Updates, 9/14: At the AV Club, Ignatiy Vishnevetsky notes that “the film’s central image is of a country degrading, disfiguring, and cannibalizing itself in order to accomplish an increasingly meaningless goal…. It’s a blunt idea, expressed in a scuzzy, deliberately artless style that somehow makes the gore—heads cleaved in half by machine gun fire, faces peeling off, injured bodies swarming with maggots—seem both more outrageous and less disgusting.
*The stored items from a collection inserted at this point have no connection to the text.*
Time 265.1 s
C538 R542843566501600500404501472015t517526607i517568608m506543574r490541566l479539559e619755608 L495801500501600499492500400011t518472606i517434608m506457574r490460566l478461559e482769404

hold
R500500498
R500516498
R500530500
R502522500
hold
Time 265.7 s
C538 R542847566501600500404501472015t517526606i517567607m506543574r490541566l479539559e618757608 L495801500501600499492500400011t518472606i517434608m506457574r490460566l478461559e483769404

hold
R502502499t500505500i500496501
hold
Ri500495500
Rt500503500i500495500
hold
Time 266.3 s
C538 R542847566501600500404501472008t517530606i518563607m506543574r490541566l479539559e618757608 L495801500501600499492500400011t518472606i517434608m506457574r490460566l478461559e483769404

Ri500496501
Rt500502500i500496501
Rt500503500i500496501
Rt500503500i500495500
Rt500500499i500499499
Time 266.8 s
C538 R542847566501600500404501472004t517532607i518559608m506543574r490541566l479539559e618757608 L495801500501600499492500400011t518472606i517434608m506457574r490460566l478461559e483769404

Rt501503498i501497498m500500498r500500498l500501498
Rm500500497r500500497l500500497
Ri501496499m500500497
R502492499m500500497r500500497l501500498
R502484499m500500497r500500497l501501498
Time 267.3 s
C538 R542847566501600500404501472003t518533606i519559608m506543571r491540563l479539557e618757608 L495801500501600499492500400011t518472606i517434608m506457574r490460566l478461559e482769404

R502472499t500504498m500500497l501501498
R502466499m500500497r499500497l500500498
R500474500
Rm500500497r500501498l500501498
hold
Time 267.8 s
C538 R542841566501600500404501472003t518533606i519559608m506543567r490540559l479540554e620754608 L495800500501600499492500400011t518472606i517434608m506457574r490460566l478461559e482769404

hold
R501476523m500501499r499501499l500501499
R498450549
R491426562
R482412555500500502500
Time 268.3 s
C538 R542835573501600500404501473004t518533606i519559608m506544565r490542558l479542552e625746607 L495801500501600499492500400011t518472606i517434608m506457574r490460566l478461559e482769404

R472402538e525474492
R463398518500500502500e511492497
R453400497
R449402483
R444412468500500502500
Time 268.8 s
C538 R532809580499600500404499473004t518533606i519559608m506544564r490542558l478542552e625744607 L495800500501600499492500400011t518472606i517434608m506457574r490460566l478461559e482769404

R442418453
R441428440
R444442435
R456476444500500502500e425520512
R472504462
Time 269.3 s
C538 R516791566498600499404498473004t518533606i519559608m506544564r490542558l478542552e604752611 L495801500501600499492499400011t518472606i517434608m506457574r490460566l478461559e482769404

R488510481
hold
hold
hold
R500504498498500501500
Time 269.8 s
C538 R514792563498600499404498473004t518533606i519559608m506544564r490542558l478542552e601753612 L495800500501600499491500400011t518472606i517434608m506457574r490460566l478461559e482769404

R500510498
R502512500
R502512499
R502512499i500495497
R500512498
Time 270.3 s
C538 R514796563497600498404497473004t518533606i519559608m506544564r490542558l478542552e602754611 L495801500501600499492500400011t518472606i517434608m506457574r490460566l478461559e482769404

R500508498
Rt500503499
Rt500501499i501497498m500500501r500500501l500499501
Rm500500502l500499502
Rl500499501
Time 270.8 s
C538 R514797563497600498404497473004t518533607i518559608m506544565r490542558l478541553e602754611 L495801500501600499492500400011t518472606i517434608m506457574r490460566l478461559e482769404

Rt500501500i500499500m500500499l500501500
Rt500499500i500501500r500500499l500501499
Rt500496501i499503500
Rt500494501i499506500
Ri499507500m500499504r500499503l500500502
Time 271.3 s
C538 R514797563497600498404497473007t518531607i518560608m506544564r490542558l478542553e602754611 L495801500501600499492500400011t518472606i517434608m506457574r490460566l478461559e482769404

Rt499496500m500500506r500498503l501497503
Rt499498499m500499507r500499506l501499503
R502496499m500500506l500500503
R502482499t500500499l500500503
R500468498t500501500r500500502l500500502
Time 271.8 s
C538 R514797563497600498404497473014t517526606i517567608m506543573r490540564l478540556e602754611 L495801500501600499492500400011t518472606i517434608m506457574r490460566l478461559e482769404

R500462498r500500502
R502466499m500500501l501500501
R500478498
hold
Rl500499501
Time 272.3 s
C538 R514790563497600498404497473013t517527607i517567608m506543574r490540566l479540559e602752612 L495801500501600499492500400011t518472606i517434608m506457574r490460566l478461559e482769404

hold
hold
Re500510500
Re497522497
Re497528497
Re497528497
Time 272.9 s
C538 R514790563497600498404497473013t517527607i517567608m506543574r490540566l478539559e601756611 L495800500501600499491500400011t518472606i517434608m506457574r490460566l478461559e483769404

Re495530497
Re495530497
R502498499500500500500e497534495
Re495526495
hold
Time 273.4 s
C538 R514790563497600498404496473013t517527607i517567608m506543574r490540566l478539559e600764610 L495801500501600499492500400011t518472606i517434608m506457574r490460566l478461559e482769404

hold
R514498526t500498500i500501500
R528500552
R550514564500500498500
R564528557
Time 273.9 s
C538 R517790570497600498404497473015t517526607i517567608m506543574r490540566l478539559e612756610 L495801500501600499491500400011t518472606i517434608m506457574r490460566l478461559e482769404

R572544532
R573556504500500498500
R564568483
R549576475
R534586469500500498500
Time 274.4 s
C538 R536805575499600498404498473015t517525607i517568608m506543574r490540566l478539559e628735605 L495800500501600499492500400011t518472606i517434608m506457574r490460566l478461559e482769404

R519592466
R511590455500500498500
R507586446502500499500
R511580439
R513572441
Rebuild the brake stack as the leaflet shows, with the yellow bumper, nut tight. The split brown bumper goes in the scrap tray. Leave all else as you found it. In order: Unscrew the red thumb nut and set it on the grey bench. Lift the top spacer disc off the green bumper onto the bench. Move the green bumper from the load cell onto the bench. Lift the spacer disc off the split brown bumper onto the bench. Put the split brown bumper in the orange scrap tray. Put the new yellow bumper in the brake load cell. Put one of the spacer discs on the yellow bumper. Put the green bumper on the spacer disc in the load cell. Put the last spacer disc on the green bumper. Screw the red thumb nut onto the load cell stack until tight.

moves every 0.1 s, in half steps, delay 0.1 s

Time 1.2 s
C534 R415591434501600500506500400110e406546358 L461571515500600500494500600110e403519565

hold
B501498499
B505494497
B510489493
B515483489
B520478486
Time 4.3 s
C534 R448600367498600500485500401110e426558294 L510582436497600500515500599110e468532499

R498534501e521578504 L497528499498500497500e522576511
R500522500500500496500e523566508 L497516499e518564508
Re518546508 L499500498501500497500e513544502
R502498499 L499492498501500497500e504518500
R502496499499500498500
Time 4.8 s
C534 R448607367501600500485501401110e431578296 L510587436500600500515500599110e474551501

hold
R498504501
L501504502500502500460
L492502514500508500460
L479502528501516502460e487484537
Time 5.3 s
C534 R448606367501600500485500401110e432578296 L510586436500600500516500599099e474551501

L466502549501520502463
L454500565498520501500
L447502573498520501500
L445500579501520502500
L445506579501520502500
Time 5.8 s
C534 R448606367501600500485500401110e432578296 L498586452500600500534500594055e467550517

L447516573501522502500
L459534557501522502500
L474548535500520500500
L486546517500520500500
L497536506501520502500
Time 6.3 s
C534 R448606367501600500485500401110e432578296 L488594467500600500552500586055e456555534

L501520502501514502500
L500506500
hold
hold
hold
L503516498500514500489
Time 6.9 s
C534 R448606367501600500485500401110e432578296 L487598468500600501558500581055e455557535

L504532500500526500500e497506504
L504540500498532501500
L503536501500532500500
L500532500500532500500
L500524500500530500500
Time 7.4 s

Tsukamoto specializes in pushing body horror past Cronenbergian discomfort and into the territory of the out-and-out unreal; after a certain point, the injuries and deformations no longer feel visceral, which makes it easier to appreciate them as metaphors.”

“The film is shot and edited in a brilliantly uncomfortable, almost claustrophobic style that even further pushes us into the barely watchable gore of the story,” writes Ambrož Pivk at the International Cinephile Society. “The ending feels deceptively cathartic at first, but only for so long that it clearly shows that such terrors cannot result in much else than psychological trauma, burning like the fires inside Private Tamura’s head.”